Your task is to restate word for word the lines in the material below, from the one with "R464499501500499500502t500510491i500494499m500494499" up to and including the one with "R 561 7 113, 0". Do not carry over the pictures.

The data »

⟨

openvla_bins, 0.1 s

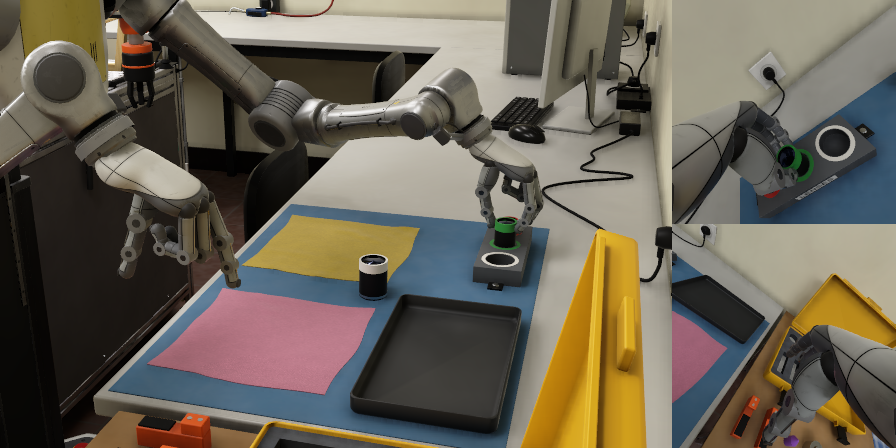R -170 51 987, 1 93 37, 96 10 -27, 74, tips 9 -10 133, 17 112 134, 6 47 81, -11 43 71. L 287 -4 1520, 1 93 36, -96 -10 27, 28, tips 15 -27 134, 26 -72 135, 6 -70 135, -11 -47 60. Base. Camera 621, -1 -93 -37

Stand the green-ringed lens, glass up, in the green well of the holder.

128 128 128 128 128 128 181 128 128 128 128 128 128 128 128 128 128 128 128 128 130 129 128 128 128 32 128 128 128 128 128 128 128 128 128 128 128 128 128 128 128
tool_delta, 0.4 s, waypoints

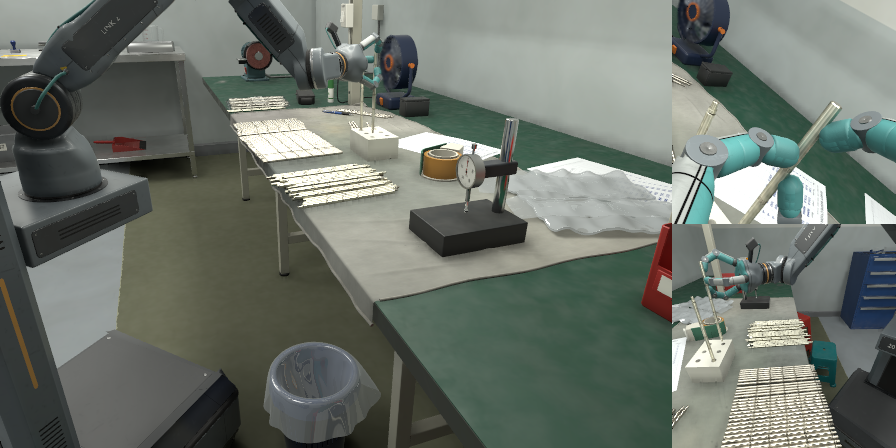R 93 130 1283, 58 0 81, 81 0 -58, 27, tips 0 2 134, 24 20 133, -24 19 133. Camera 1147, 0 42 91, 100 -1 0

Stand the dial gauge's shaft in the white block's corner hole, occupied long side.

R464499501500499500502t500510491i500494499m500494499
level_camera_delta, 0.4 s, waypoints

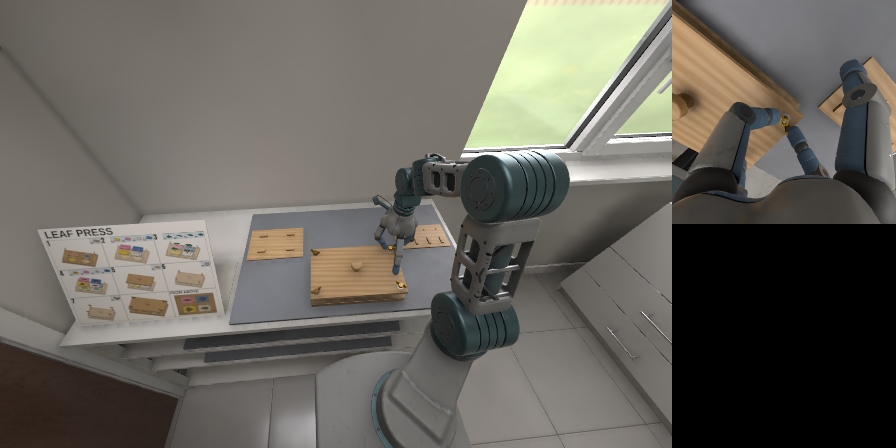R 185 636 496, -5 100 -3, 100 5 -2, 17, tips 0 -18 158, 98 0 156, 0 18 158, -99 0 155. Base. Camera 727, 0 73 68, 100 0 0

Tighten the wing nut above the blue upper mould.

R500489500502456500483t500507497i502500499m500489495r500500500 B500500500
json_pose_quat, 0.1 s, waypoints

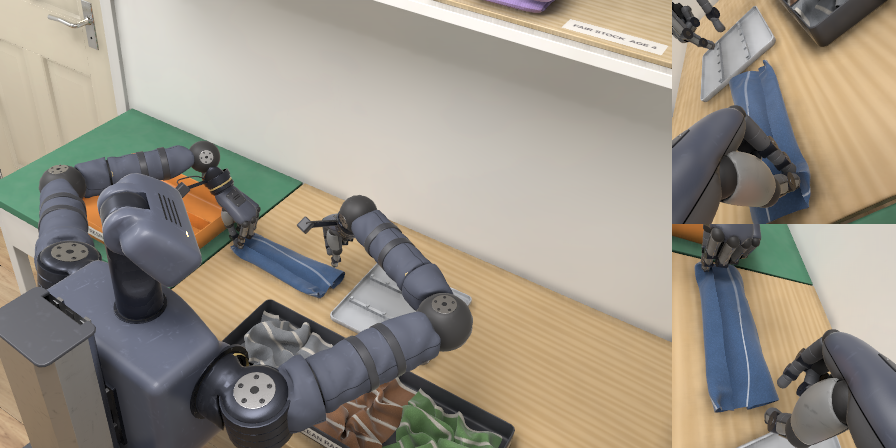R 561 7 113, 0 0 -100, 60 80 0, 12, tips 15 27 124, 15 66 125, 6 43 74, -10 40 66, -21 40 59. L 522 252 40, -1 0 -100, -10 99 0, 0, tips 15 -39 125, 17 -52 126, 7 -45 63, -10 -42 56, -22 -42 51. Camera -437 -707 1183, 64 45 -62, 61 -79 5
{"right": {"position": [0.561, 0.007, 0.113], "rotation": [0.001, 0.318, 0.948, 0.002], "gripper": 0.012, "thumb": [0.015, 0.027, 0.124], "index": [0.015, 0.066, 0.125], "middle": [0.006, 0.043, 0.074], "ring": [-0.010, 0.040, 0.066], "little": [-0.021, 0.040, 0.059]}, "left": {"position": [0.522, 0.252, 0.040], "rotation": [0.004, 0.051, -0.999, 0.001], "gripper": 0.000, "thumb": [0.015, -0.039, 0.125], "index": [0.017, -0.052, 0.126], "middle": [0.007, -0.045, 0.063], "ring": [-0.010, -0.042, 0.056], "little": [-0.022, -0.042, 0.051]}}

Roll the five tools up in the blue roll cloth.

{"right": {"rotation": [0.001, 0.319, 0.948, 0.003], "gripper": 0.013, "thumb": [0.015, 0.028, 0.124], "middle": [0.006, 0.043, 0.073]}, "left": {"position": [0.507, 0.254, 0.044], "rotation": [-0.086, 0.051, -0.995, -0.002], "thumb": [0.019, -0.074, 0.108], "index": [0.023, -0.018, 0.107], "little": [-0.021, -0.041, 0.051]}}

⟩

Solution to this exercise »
R464499501500499500502t500510491i500494499m500494499
level_camera_delta, 0.4 s, waypoints

R 185 636 496, -5 100 -3, 100 5 -2, 17, tips 0 -18 158, 98 0 156, 0 18 158, -99 0 155. Base. Camera 727, 0 73 68, 100 0 0

Tighten the wing nut above the blue upper mould.

R500489500502456500483t500507497i502500499m500489495r500500500 B500500500
json_pose_quat, 0.1 s, waypoints

R 561 7 113, 0 0 -100, 60 80 0, 12, tips 15 27 124, 15 66 125, 6 43 74, -10 40 66, -21 40 59. L 522 252 40, -1 0 -100, -10 99 0, 0, tips 15 -39 125, 17 -52 126, 7 -45 63, -10 -42 56, -22 -42 51. Camera -437 -707 1183, 64 45 -62, 61 -79 5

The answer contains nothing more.